Prove that the following operator is compact. Let $A$ be defined on $l_2$ by $y=Ax$ where $y_i=\sum_j^\infty a_{ij} x_j$ and where $\sum_{ij}^\infty a_{ij}^2$ is finite.
Prove that $A:l_2\rightarrow l_2$ and that $A$ is compact, without using notions of precompactness.
I have seen the same question answered here but I am wondering if it can be done without the precompact arguments.
Thanks! 
 A: You can use the following result to prove it:

Theorem: If $L:H\rightarrow H$ is a bounded linear operator on a separable Hilbert space $H$, $(e^{n})_{n}$ is an orthonormal basis, and $\sum_{n=1}^{\infty}\Vert Le^{n}\Vert^2<\infty$, then $L$ is compact.

Proof: Define the operator $L_{N}$ by $L_{N}x=\sum_{n=1}^{N}\langle x,e^{n}\rangle e^{n}$. We want to show that $L_{N} \rightarrow L$ with respect to the operator norm topology in order to conclude that $L$ is compact (a convergent sequence of compact operators converges to a compact operator). Note that
\begin{align*}
\left\Vert L_{N}x-Lx\right\Vert ^{2} & =\left\Vert \sum_{n\geq N+1}\left\langle x,e^{n}\right\rangle Le^{n}\right\Vert ^{2}\\
 & \leq\left(\sum_{n\geq N+1}\left|\left\langle x,e^{n}\right\rangle \right|\left\Vert Le^{n}\right\Vert \right)^{2}\\
 & \leq\left(\sum_{n\geq N+1}\left\langle x,e^{n}\right\rangle ^{2}\right)\left(\sum_{n\geq N+1}\left\Vert Le^{n}\right\Vert ^{2}\right)\\
 & \leq\left\Vert x\right\Vert \sum_{n\geq N+1}\left\Vert Le^{n}\right\Vert ^{2}.
\end{align*}
Now, for any $\epsilon>0$, we can pick $N$ large enough so that $\sum_{n\geq N+1}\Vert Le^{n}\Vert^{2}<\epsilon$, from which the desired result follows.
A: The crux of the problem is that $\{a_i\}_{i \in \mathbb{N}} \in c_0$.

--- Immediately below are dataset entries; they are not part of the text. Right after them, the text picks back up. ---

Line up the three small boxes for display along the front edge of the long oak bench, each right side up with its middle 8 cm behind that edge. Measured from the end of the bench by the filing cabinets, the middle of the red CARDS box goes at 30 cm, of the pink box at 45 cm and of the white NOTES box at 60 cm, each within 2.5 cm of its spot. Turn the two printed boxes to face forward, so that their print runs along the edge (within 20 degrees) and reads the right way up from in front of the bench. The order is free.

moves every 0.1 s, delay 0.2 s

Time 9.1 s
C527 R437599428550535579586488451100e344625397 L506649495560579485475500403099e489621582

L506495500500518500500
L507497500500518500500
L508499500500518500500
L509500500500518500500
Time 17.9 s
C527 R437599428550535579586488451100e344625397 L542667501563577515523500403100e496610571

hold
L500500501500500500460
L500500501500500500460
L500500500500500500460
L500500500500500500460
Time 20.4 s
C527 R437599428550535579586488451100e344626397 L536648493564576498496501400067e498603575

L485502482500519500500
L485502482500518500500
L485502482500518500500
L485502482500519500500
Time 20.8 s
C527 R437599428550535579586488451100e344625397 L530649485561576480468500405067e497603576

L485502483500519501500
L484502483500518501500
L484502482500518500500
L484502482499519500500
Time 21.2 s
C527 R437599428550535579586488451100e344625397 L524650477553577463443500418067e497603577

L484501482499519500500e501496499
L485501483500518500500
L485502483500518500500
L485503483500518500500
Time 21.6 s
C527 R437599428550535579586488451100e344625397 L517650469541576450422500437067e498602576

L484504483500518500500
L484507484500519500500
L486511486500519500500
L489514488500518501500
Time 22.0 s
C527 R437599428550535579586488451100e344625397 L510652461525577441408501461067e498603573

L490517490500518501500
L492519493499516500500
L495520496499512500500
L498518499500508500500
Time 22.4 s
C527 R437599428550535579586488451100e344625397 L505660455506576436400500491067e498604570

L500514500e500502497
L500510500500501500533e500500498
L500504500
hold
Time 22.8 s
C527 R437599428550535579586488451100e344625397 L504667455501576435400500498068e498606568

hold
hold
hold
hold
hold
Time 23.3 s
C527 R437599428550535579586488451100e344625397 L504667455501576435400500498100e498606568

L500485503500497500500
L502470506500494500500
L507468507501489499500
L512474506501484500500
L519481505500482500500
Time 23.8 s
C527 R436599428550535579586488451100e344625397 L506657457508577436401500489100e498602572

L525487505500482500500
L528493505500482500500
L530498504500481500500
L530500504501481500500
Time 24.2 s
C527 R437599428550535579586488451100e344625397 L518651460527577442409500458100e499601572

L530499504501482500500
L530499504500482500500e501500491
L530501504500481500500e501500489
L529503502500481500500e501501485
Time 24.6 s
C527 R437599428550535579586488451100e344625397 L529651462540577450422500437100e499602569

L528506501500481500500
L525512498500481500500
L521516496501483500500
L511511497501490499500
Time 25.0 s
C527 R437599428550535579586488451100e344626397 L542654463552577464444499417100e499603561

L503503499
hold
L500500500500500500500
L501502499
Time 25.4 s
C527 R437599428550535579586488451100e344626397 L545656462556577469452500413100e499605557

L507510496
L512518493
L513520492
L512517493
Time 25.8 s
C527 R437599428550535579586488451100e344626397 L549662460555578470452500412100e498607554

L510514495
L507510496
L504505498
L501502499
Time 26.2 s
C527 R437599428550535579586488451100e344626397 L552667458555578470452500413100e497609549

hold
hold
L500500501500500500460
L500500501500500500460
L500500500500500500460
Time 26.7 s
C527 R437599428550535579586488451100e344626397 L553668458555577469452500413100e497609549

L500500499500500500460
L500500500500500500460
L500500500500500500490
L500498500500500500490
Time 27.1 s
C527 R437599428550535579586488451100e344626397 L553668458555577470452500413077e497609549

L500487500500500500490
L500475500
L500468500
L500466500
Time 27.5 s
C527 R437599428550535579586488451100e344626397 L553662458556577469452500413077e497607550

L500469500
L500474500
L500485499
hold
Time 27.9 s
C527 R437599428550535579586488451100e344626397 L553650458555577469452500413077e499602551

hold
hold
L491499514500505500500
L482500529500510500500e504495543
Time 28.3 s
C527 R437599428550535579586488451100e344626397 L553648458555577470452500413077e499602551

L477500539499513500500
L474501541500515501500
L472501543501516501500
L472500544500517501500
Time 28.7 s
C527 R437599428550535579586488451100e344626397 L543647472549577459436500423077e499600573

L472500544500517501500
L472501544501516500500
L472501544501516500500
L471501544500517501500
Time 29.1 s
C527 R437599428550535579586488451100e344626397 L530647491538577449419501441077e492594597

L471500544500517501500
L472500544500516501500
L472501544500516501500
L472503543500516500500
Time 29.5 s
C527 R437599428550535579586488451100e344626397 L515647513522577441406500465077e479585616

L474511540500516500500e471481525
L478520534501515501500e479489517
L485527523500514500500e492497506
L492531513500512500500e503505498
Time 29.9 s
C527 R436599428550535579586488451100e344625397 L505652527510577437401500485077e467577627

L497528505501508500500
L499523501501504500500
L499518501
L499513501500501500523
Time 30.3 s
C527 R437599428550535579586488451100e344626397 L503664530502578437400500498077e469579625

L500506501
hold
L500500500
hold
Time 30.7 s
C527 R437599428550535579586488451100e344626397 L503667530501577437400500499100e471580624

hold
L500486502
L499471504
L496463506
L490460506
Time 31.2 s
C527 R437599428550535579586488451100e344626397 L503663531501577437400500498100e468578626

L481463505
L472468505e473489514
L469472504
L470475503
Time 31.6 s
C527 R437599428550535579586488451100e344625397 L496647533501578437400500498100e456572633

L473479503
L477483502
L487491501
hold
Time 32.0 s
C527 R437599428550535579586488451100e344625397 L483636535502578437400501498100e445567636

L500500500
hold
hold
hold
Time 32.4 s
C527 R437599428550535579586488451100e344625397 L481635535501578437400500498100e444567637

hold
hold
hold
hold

Suppose $a_n \to 0$, so that $a \in c_0$ (we call the sequence $"a"$). Then for all $\epsilon>0$ there is sufficiently large $k$ such that $|a_k| < \epsilon$. So approximate $A$ by its finite rank truncations $A_N$ with $A_Nx = \{a_nx_n\}_{x=1}^{N}$. It is well known that finite rank operators are compact (I urge you to think about this, if you haven't seen this fact). So then we want to show that $\|A_n - A_m\|$ is Cauchy, so then by the Cauchy Criterion $\{A_n\}_{n \in \mathbb{N}}$ will be uniformly convergent. 
So, we have for $n>m >k$,
$\|A_n - A_m\|^2 = \sup_{\|x\|_2 =1} \sum_{i=m+1}^n |a_ix_i|^2 <\sup_{\|x\|_2 =1}  \epsilon^2 \sum_{i=m+1}^n |x_i|^2 \le \epsilon^2$
since $\|x\|_2=1$, and dropping squares we see this proves uniform convergence by the Cauchy Criterion. To see that $A_n \to A$ in norm, we have that $\|A-A_n\|^2 \le \displaystyle \sup_{\|x\|_2 = 1} \sum_{i=n+1}^\infty |a_ix_i|^2 < \sup_{\|x\|_2=1} \epsilon^2 \|x\|_2^2 = \epsilon^2$. Then $A$ is the uniform limit of compact finite rank operators and thus $A$ is as well (the uniform limit of compact operators is compact).